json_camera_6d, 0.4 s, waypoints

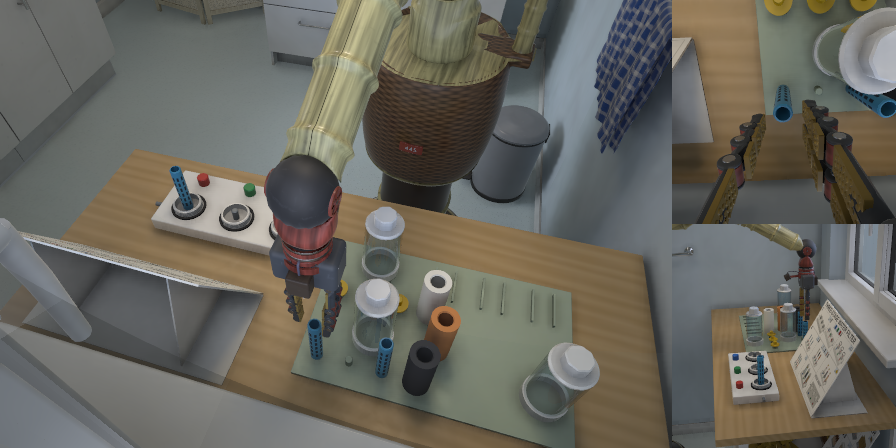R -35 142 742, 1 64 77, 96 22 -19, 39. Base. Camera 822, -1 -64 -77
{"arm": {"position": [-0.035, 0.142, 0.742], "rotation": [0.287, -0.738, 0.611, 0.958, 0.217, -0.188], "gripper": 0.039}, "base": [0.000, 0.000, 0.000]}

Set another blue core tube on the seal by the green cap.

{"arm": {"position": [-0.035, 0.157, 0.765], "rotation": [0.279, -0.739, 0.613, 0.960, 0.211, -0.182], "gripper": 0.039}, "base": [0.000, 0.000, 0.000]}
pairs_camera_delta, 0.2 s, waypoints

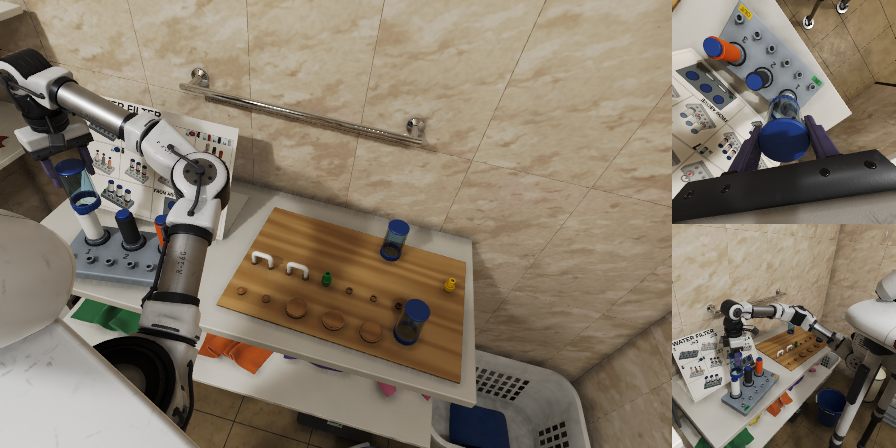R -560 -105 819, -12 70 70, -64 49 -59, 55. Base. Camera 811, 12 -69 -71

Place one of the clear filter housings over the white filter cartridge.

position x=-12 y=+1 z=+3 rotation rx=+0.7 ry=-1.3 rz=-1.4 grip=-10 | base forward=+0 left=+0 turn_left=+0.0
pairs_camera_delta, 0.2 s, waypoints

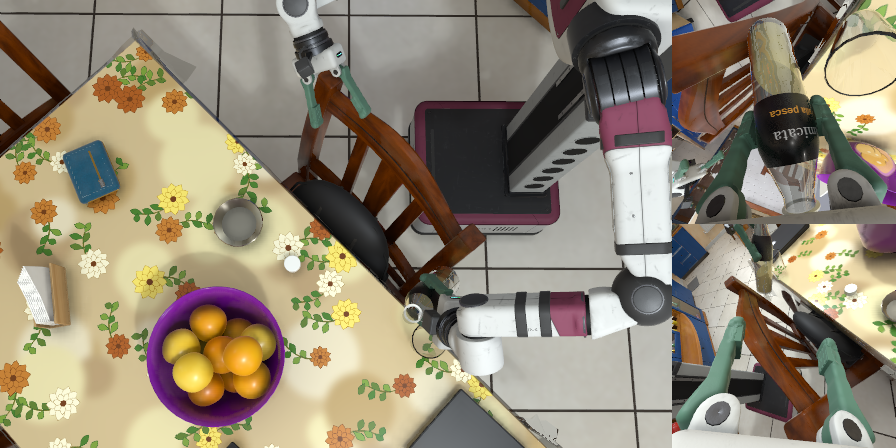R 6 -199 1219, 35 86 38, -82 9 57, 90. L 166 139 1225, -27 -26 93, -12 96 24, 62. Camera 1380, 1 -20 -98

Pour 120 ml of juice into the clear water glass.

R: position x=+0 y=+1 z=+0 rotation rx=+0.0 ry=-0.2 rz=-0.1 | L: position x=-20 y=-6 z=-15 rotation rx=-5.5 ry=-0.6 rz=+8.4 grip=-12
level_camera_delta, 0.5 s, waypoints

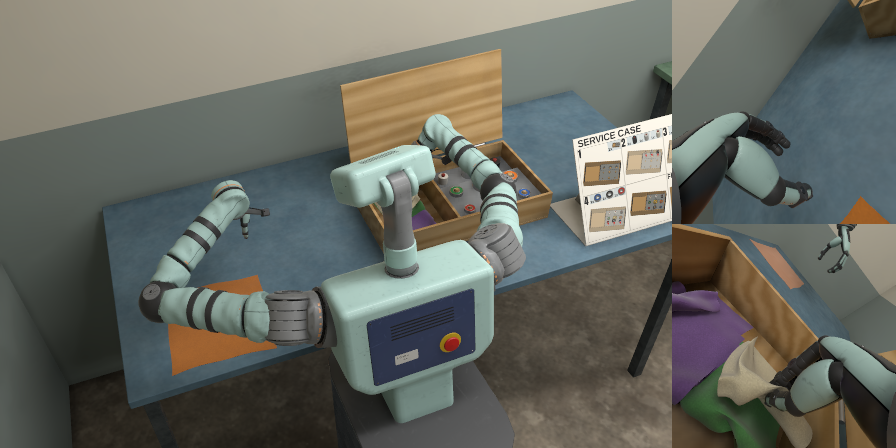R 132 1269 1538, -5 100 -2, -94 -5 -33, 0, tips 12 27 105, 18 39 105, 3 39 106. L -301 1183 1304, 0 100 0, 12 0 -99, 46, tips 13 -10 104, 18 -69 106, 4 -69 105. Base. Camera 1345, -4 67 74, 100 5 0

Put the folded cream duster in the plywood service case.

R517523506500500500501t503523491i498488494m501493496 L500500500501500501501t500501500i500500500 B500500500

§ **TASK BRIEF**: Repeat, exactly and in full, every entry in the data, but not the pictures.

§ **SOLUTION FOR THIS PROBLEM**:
json_camera_6d, 0.4 s, waypoints

R -35 142 742, 1 64 77, 96 22 -19, 39. Base. Camera 822, -1 -64 -77
{"arm": {"position": [-0.035, 0.142, 0.742], "rotation": [0.287, -0.738, 0.611, 0.958, 0.217, -0.188], "gripper": 0.039}, "base": [0.000, 0.000, 0.000]}

Set another blue core tube on the seal by the green cap.

{"arm": {"position": [-0.035, 0.157, 0.765], "rotation": [0.279, -0.739, 0.613, 0.960, 0.211, -0.182], "gripper": 0.039}, "base": [0.000, 0.000, 0.000]}
pairs_camera_delta, 0.2 s, waypoints

R -560 -105 819, -12 70 70, -64 49 -59, 55. Base. Camera 811, 12 -69 -71

Place one of the clear filter housings over the white filter cartridge.

position x=-12 y=+1 z=+3 rotation rx=+0.7 ry=-1.3 rz=-1.4 grip=-10 | base forward=+0 left=+0 turn_left=+0.0
pairs_camera_delta, 0.2 s, waypoints

R 6 -199 1219, 35 86 38, -82 9 57, 90. L 166 139 1225, -27 -26 93, -12 96 24, 62. Camera 1380, 1 -20 -98

Pour 120 ml of juice into the clear water glass.

R: position x=+0 y=+1 z=+0 rotation rx=+0.0 ry=-0.2 rz=-0.1 | L: position x=-20 y=-6 z=-15 rotation rx=-5.5 ry=-0.6 rz=+8.4 grip=-12
level_camera_delta, 0.5 s, waypoints

R 132 1269 1538, -5 100 -2, -94 -5 -33, 0, tips 12 27 105, 18 39 105, 3 39 106. L -301 1183 1304, 0 100 0, 12 0 -99, 46, tips 13 -10 104, 18 -69 106, 4 -69 105. Base. Camera 1345, -4 67 74, 100 5 0

Put the folded cream duster in the plywood service case.

R517523506500500500501t503523491i498488494m501493496 L500500500501500501501t500501500i500500500 B500500500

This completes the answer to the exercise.